MARDEK/Funny
Multiple Chapters:
- Practically everything the Governance de Magi says while staging its council meetings. Especially Melchior's lines. In particular:
(The Governance de Magi is asking for volunteers to go after Rohoph)
Melchior: I'd go, but I need to wash my hair.
Gaspar: YOU DON'T FOOLIN' WELL HAVE ANY PRUNIN' HAIR, YOU LAGABOUTIN' SPOUTIN' POUTIN' TROUT!
Melchior: So it will take a very long time to wash it. You see, mathematically, since I have no hair, and dividing by zero results in infinity, it shall take an infinite amount of time to wash my hair.
- Every single thing Solaar says.
- Also, Saul, an over-the-top necromancer who narrates his life in a mixture of Purple Prose and Stylistic Suck.
Chapter 2:
Mardek: Well, I'd only kill a guy if he killed me first!
- The encyclopedia's description of the zombie locksmith miniboss.

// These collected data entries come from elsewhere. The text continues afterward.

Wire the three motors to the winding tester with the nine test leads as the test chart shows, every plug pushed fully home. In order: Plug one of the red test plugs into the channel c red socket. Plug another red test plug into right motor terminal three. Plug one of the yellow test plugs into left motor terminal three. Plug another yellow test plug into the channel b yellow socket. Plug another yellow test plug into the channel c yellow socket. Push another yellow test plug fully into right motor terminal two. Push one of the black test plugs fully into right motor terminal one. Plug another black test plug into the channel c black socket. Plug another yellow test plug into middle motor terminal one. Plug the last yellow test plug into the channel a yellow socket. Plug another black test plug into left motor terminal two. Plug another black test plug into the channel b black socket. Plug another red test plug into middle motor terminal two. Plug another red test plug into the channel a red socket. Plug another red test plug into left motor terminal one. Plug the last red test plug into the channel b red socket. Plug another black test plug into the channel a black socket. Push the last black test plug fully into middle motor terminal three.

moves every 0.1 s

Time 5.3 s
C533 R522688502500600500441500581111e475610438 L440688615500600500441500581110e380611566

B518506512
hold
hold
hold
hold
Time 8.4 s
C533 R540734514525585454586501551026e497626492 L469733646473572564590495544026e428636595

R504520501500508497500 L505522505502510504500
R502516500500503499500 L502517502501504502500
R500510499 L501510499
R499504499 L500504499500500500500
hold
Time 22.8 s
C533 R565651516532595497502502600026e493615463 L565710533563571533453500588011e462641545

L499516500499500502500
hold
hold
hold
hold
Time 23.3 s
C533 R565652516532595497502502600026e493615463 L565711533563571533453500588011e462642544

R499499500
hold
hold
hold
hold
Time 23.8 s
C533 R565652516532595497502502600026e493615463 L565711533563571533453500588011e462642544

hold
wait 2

WHY A ZOMBIE LOCKSMITH?! WHY?! WHAT DOES THAT HAVE TO DO WITH ANYTHING?! IT DOESN'T FIT IN ANYWHERE AT ALL!! I JUST DON'T UNDERSTAND!!
Chapter 3:
(Gaspar is talking about how he will kill Mardek's party before they level up enough to pose a threat)
Melchior: But what if they all use their soul transfer thingy-majigs?
Balthazar: I keep telling you: humans cannot do that, myes. They are weak and pathetic and they can't even perceive psychic energy waves or electromagnetic radiation.
Melchior: You have to believe, Balthy. You have to believe.
- Take Vehrn and Elywen into the Dark Temple. Talk to Elywen. Do the same, but with Elwyen and Solaar. Laughter will ensue.